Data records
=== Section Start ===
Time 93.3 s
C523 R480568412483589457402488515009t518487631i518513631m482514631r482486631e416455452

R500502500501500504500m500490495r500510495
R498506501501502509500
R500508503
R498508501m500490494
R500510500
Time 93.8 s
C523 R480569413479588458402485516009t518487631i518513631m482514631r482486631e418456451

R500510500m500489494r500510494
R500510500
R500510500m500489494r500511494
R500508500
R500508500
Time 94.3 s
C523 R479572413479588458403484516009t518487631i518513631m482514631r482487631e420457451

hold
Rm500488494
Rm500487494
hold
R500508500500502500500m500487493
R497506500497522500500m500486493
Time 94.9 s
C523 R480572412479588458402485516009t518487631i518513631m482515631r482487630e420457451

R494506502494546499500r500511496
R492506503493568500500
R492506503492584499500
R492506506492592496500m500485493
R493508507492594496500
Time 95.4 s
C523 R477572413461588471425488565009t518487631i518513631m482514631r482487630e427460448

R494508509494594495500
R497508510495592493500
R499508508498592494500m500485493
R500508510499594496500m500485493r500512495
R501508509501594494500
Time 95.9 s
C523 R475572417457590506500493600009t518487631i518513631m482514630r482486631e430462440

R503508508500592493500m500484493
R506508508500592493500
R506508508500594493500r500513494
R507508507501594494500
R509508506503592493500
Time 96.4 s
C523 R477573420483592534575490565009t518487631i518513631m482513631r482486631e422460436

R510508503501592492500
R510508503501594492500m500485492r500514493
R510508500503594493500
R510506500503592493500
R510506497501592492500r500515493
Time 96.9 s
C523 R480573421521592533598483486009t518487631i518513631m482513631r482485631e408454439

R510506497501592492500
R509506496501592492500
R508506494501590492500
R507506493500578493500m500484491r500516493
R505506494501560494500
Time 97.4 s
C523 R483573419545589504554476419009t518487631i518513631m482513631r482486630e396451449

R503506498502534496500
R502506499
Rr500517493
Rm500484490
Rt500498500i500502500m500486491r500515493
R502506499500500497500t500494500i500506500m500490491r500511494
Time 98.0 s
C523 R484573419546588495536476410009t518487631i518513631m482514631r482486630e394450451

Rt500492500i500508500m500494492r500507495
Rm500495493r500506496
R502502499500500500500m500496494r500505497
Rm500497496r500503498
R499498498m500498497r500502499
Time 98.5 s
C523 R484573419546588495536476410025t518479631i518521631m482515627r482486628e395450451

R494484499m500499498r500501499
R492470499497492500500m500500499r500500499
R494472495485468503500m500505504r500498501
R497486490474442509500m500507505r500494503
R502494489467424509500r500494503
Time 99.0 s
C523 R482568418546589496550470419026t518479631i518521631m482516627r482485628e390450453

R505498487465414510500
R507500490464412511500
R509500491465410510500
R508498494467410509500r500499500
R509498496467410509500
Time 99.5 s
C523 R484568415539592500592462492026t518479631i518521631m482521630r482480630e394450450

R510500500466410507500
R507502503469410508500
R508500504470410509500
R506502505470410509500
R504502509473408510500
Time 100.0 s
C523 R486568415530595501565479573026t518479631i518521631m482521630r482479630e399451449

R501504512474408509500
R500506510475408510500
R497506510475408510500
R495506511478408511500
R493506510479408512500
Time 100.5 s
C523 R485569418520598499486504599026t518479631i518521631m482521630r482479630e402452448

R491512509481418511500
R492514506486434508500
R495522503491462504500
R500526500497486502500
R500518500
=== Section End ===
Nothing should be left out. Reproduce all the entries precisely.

Time 93.3 s
C523 R480568412483589457402488515009t518487631i518513631m482514631r482486631e416455452

R500502500501500504500m500490495r500510495
R498506501501502509500
R500508503
R498508501m500490494
R500510500
Time 93.8 s
C523 R480569413479588458402485516009t518487631i518513631m482514631r482486631e418456451

R500510500m500489494r500510494
R500510500
R500510500m500489494r500511494
R500508500
R500508500
Time 94.3 s
C523 R479572413479588458403484516009t518487631i518513631m482514631r482487631e420457451

hold
Rm500488494
Rm500487494
hold
R500508500500502500500m500487493
R497506500497522500500m500486493
Time 94.9 s
C523 R480572412479588458402485516009t518487631i518513631m482515631r482487630e420457451

R494506502494546499500r500511496
R492506503493568500500
R492506503492584499500
R492506506492592496500m500485493
R493508507492594496500
Time 95.4 s
C523 R477572413461588471425488565009t518487631i518513631m482514631r482487630e427460448

R494508509494594495500
R497508510495592493500
R499508508498592494500m500485493
R500508510499594496500m500485493r500512495
R501508509501594494500
Time 95.9 s
C523 R475572417457590506500493600009t518487631i518513631m482514630r482486631e430462440

R503508508500592493500m500484493
R506508508500592493500
R506508508500594493500r500513494
R507508507501594494500
R509508506503592493500
Time 96.4 s
C523 R477573420483592534575490565009t518487631i518513631m482513631r482486631e422460436

R510508503501592492500
R510508503501594492500m500485492r500514493
R510508500503594493500
R510506500503592493500
R510506497501592492500r500515493
Time 96.9 s
C523 R480573421521592533598483486009t518487631i518513631m482513631r482485631e408454439

R510506497501592492500
R509506496501592492500
R508506494501590492500
R507506493500578493500m500484491r500516493
R505506494501560494500
Time 97.4 s
C523 R483573419545589504554476419009t518487631i518513631m482513631r482486630e396451449

R503506498502534496500
R502506499
Rr500517493
Rm500484490
Rt500498500i500502500m500486491r500515493
R502506499500500497500t500494500i500506500m500490491r500511494
Time 98.0 s
C523 R484573419546588495536476410009t518487631i518513631m482514631r482486630e394450451

Rt500492500i500508500m500494492r500507495
Rm500495493r500506496
R502502499500500500500m500496494r500505497
Rm500497496r500503498
R499498498m500498497r500502499
Time 98.5 s
C523 R484573419546588495536476410025t518479631i518521631m482515627r482486628e395450451

R494484499m500499498r500501499
R492470499497492500500m500500499r500500499
R494472495485468503500m500505504r500498501
R497486490474442509500m500507505r500494503
R502494489467424509500r500494503
Time 99.0 s
C523 R482568418546589496550470419026t518479631i518521631m482516627r482485628e390450453

R505498487465414510500
R507500490464412511500
R509500491465410510500
R508498494467410509500r500499500
R509498496467410509500
Time 99.5 s
C523 R484568415539592500592462492026t518479631i518521631m482521630r482480630e394450450

R510500500466410507500
R507502503469410508500
R508500504470410509500
R506502505470410509500
R504502509473408510500
Time 100.0 s
C523 R486568415530595501565479573026t518479631i518521631m482521630r482479630e399451449

R501504512474408509500
R500506510475408510500
R497506510475408510500
R495506511478408511500
R493506510479408512500
Time 100.5 s
C523 R485569418520598499486504599026t518479631i518521631m482521630r482479630e402452448

R491512509481418511500
R492514506486434508500
R495522503491462504500
R500526500497486502500
R500518500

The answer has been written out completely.